Atomwise, a San Fran company using AI for small molecule drug discovery, has announced it has fifteen research collaborations underway with leading global universities to explore broad-spectrum therapies for COVID-19 and other coronaviruses.
Coronaviruses are RNA viruses and include the causative SARS-CoV-2 strain of the current COVID-19 global pandemic as well as MERS and SARS-CoV-1 from prior regional outbreaks.
Although drug repurposing may offer a rapid response to the current outbreak, the longevity of such an approach may be limited due to the accumulation of mutations and evolution of the virus.
By using predictive models and AI, Atomwise and its collaborators seek to raise the probability of success for future therapies.
Each collaborative project will develop drug candidates with demonstrable broad-spectrum capability, providing potential long-term benefit for future coronavirus outbreaks.
Overall, the 15 global research efforts span a wide variety of approaches, including different mechanisms of action, a mixture of viral and human/host target proteins, and targeting conserved regions of proteins that may be recognized even in mutated strains.
In addition, many proteins targeted by the academic collaborators have previously been deemed “undruggable” due to their unknown structure or involvement in complex protein-protein interactions.
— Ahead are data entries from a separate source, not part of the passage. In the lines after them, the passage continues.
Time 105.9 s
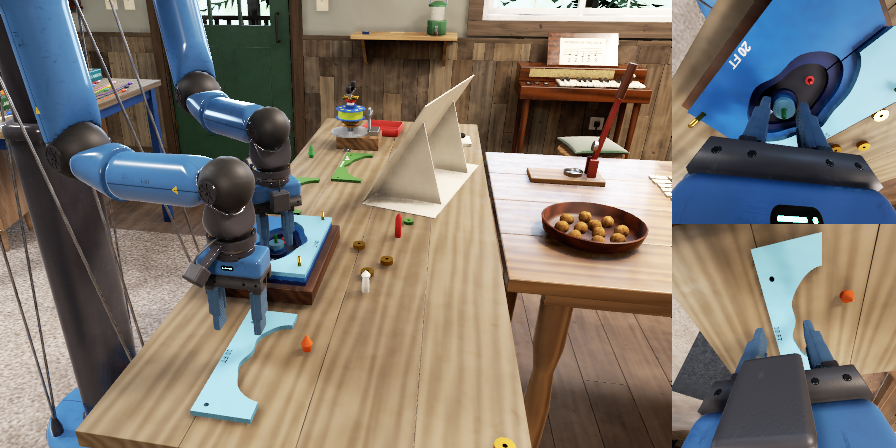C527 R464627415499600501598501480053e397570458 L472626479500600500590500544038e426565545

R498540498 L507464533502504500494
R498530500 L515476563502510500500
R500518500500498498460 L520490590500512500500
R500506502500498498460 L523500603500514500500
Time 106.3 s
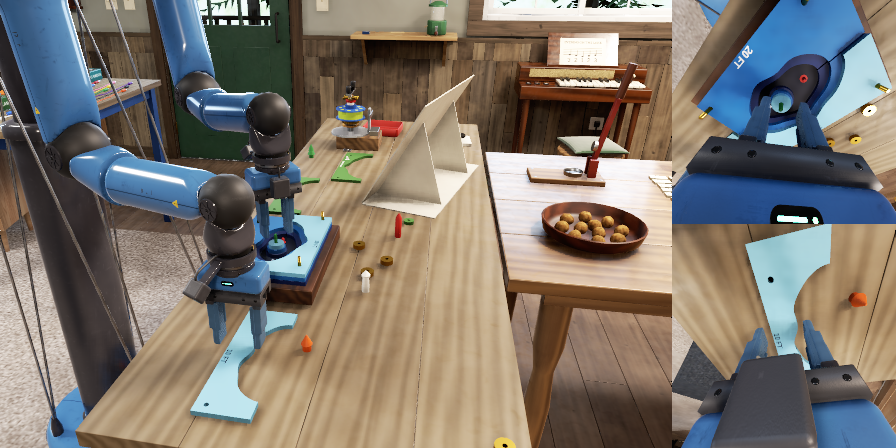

Taken together, the combination of novel approaches could expand the repertoire of therapeutic approaches available for a future outbreak.
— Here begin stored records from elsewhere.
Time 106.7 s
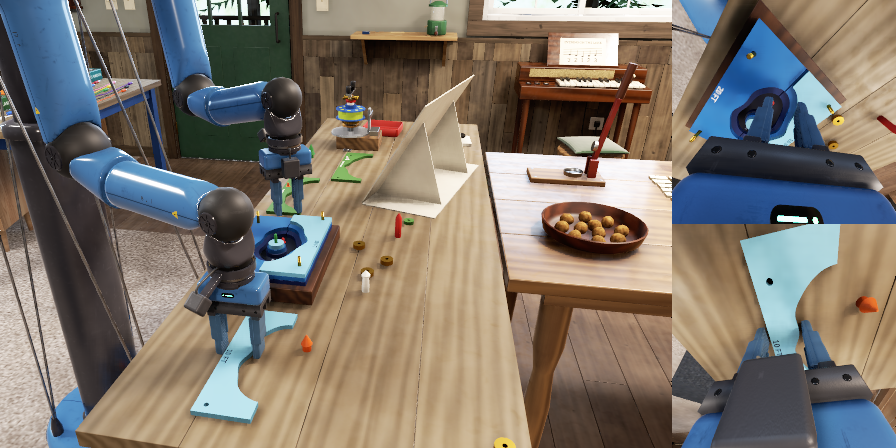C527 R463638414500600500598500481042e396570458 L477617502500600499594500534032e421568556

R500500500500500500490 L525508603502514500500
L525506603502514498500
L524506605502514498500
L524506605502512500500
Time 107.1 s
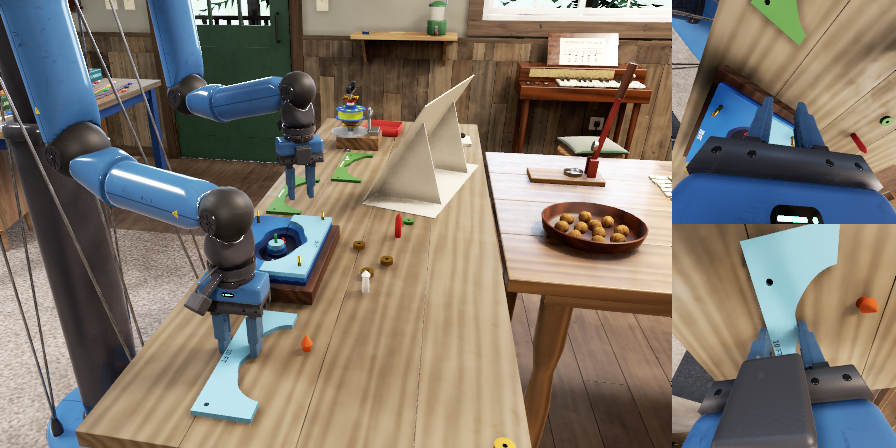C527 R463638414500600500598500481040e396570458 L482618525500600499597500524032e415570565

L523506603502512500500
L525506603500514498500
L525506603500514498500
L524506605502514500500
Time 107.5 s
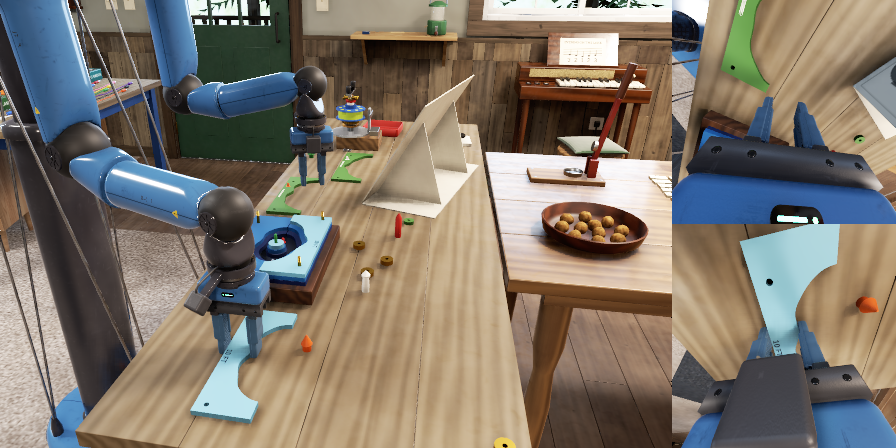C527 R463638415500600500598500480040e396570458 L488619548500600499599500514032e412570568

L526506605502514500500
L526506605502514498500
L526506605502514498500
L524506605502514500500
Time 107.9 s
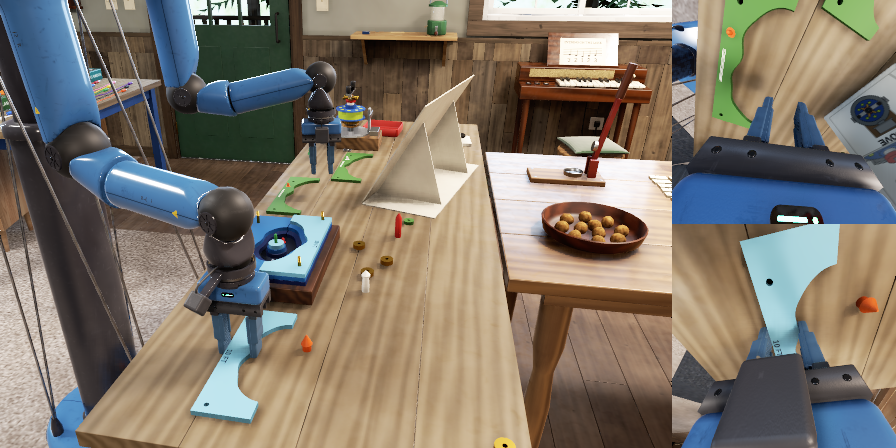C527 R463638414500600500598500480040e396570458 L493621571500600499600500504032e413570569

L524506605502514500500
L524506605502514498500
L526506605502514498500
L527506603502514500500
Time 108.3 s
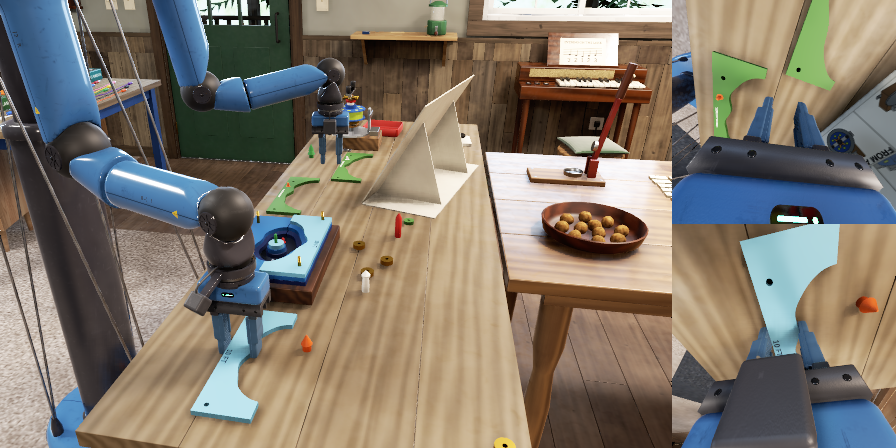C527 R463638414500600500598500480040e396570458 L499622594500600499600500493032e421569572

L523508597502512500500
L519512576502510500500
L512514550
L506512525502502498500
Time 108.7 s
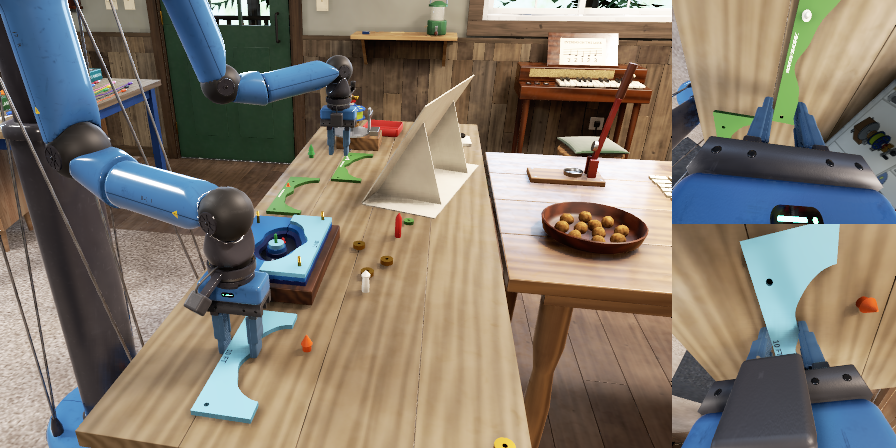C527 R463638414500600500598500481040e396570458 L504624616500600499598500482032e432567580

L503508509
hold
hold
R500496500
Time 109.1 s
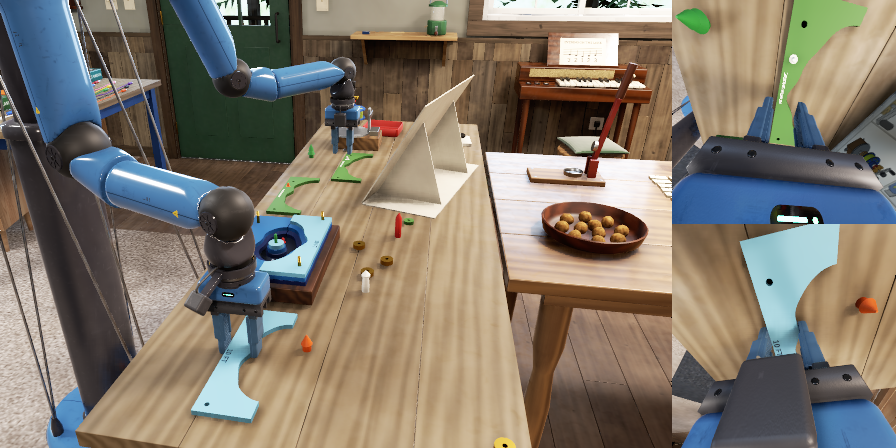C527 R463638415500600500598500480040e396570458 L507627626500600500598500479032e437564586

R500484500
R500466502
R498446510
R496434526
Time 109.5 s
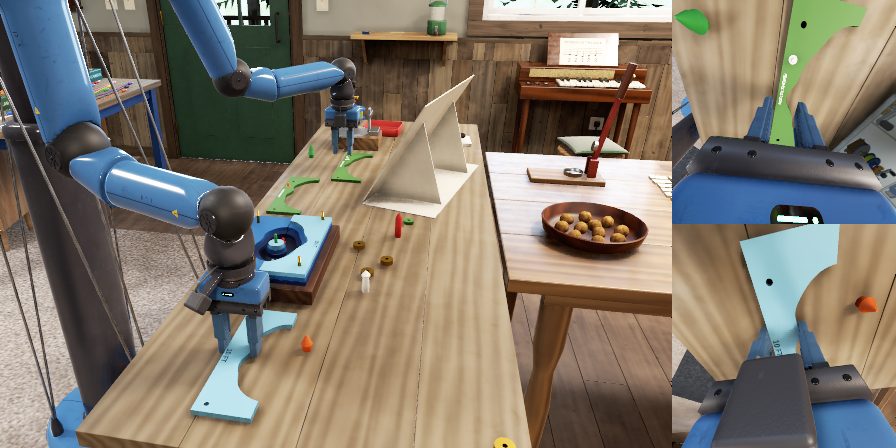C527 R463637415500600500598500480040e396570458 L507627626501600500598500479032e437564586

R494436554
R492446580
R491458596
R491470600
Several projects are part of Atomwise’s Artificial Intelligence Molecular Screen (AIMS) program, which enables researchers to accelerate the translation of their research into treatments.
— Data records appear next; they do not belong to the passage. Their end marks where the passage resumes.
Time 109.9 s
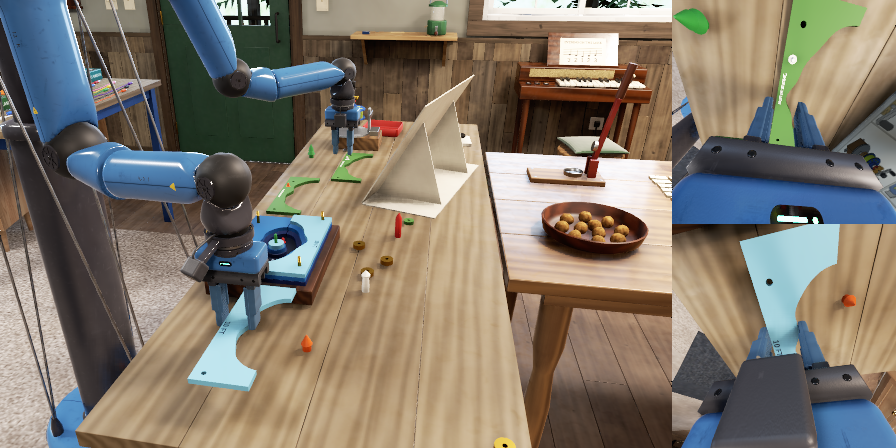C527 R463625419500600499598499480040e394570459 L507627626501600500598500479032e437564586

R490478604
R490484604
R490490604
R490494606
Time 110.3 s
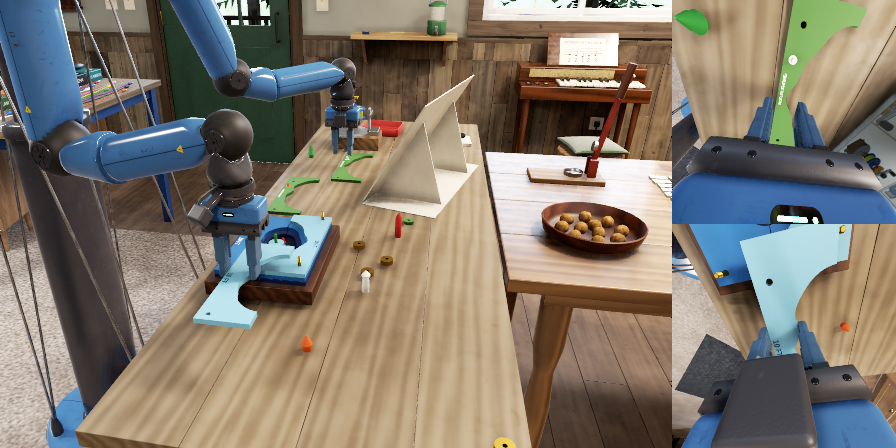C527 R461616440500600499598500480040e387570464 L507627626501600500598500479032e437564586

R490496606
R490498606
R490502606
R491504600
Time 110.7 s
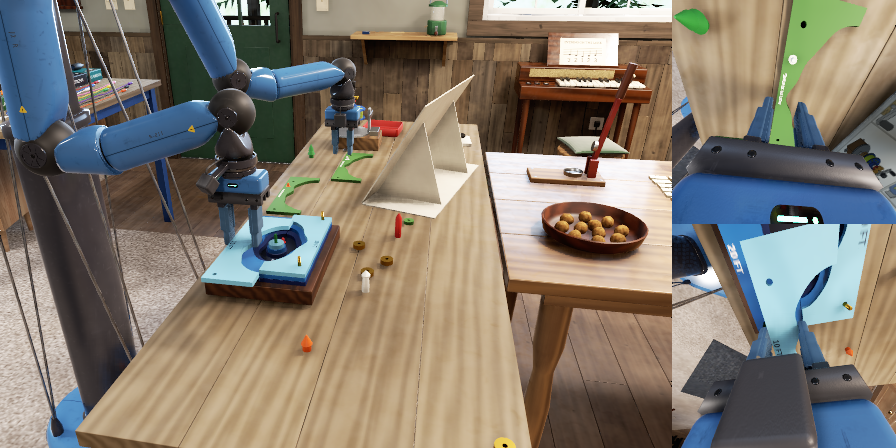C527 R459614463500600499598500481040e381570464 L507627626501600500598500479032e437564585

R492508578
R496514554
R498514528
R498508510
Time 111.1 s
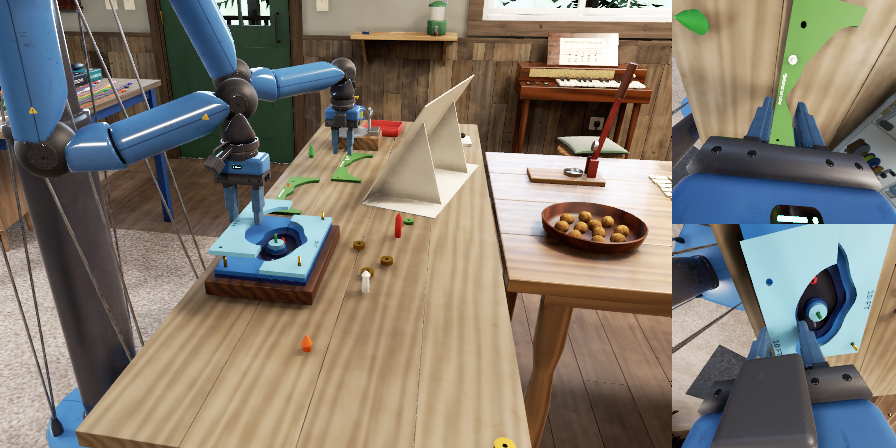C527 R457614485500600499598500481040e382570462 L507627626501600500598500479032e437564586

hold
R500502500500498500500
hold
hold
In support of each collaboration, scientists at Atomwise will use AtomNet, the company’s patented AI screening technology, to predict the binding of millions or billions of small molecules to a protein of interest identified by the academic researcher as a potential target for COVID-19, narrowing down to a few hundred predicted hit molecules.
Atomwise then sources and ships a subset of these predicted compounds to partnering laboratories for testing biochemical potency and selectivity, advancing the most promising compounds for further development as drug candidates.
“Atomwise’s AI screening technology is used to predict the binding of more than 10 million small molecules to a protein of interest, and far exceeds what could be accomplished through traditional laboratory screening methods,” said Dr. Stacie Calad-Thomson, Vice President and head of Artificial Intelligence Molecular Screen (AIMS) Partnerships at Atomwise.
“With Atomwise’s AIMS Awards program, our hope is to democratize access to AI during the early stages of preclinical drug development and enable academics to contribute to the pandemic response who might not have the opportunity otherwise.”